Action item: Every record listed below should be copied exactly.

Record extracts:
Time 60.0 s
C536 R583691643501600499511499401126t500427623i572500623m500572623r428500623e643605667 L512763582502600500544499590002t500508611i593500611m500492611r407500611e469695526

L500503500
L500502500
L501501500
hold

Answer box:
Time 60.0 s
C536 R583691643501600499511499401126t500427623i572500623m500572623r428500623e643605667 L512763582502600500544499590002t500508611i593500611m500492611r407500611e469695526

L500503500
L500502500
L501501500
hold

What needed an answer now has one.